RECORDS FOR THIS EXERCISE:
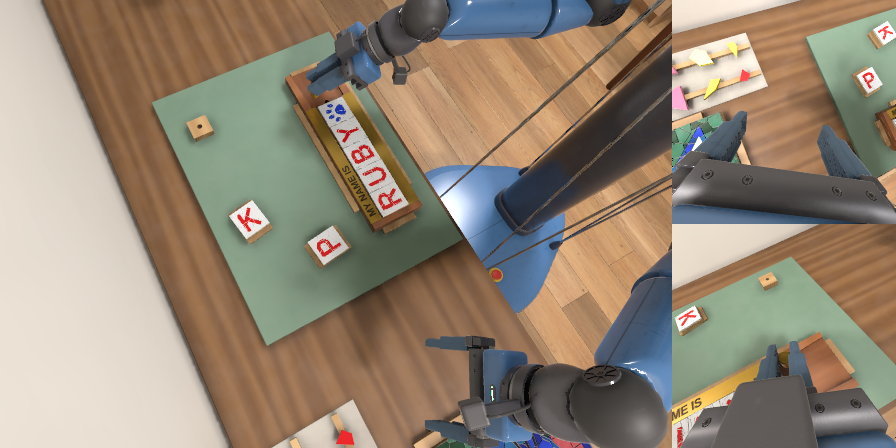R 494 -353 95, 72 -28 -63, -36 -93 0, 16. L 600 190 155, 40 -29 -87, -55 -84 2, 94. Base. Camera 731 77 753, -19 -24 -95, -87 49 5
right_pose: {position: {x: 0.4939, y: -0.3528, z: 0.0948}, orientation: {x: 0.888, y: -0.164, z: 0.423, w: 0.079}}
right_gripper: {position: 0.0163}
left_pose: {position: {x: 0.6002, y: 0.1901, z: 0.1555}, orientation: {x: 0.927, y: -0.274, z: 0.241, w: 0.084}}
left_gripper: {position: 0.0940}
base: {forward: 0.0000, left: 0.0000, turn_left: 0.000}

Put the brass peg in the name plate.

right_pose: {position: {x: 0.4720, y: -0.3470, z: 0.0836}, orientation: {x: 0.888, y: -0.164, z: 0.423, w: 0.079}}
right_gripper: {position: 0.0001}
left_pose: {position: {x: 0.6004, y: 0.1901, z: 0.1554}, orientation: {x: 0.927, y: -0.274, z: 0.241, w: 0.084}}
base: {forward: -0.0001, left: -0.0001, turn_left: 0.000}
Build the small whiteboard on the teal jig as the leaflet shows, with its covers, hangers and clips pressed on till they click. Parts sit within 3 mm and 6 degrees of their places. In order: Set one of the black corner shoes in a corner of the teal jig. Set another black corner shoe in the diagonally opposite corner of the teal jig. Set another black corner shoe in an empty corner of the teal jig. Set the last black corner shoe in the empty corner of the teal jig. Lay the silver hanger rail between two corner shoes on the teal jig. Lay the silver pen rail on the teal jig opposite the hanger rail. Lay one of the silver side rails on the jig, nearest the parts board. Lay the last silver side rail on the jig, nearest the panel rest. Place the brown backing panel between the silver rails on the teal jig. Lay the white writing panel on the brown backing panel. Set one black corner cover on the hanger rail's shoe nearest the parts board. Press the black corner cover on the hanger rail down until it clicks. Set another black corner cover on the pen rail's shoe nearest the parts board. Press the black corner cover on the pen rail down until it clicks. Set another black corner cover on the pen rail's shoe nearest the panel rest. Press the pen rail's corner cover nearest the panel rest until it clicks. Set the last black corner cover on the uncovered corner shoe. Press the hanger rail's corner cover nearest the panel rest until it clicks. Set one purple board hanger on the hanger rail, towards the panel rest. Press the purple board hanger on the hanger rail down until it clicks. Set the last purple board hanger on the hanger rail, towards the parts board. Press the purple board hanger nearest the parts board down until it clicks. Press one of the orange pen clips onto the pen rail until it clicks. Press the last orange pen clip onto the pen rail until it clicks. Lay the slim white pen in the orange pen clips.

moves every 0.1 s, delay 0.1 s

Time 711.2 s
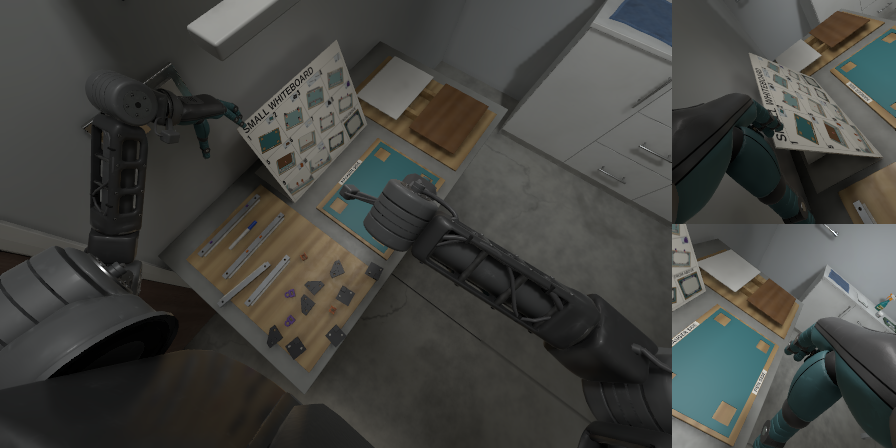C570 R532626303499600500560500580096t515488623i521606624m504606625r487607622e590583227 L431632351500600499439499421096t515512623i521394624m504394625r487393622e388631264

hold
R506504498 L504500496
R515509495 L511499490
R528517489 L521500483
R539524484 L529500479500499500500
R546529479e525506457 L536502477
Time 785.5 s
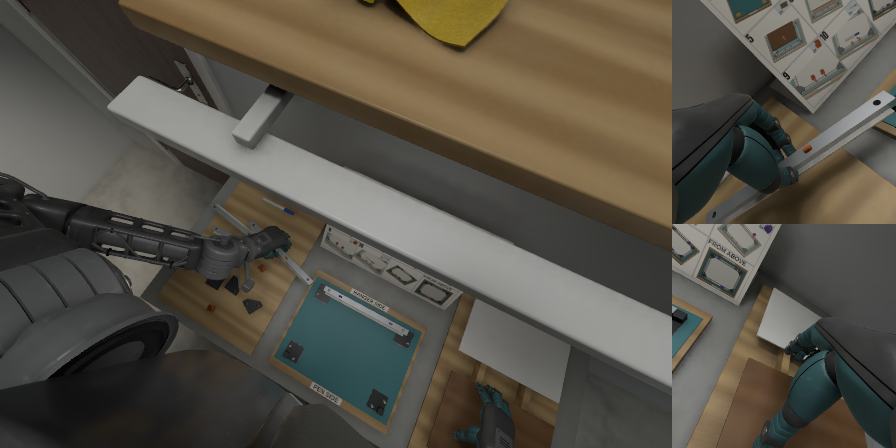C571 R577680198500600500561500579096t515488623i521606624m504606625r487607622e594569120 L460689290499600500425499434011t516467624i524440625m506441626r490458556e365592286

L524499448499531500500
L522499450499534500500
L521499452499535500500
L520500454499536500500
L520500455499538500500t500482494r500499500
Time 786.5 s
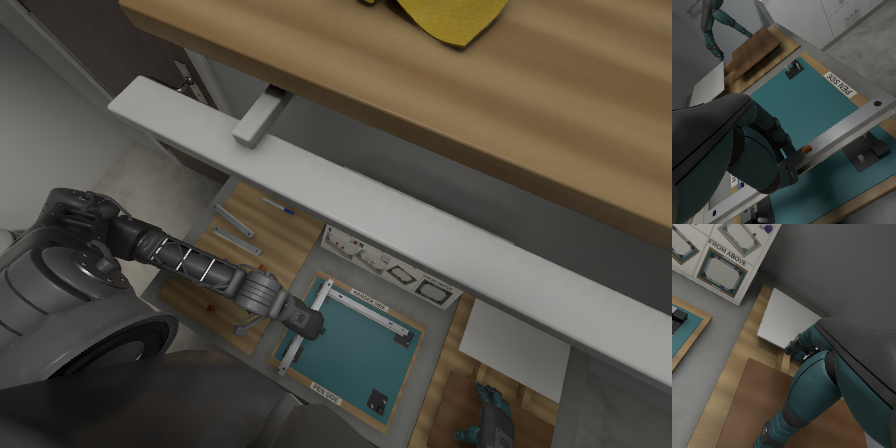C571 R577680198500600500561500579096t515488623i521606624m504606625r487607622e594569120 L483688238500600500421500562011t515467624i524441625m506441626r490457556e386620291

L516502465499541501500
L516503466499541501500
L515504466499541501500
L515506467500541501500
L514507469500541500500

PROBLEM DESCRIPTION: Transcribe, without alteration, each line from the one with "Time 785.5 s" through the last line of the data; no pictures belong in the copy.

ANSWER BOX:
Time 785.5 s
C571 R577680198500600500561500579096t515488623i521606624m504606625r487607622e594569120 L460689290499600500425499434011t516467624i524440625m506441626r490458556e365592286

L524499448499531500500
L522499450499534500500
L521499452499535500500
L520500454499536500500
L520500455499538500500t500482494r500499500
Time 786.5 s
C571 R577680198500600500561500579096t515488623i521606624m504606625r487607622e594569120 L483688238500600500421500562011t515467624i524441625m506441626r490457556e386620291

L516502465499541501500
L516503466499541501500
L515504466499541501500
L515506467500541501500
L514507469500541500500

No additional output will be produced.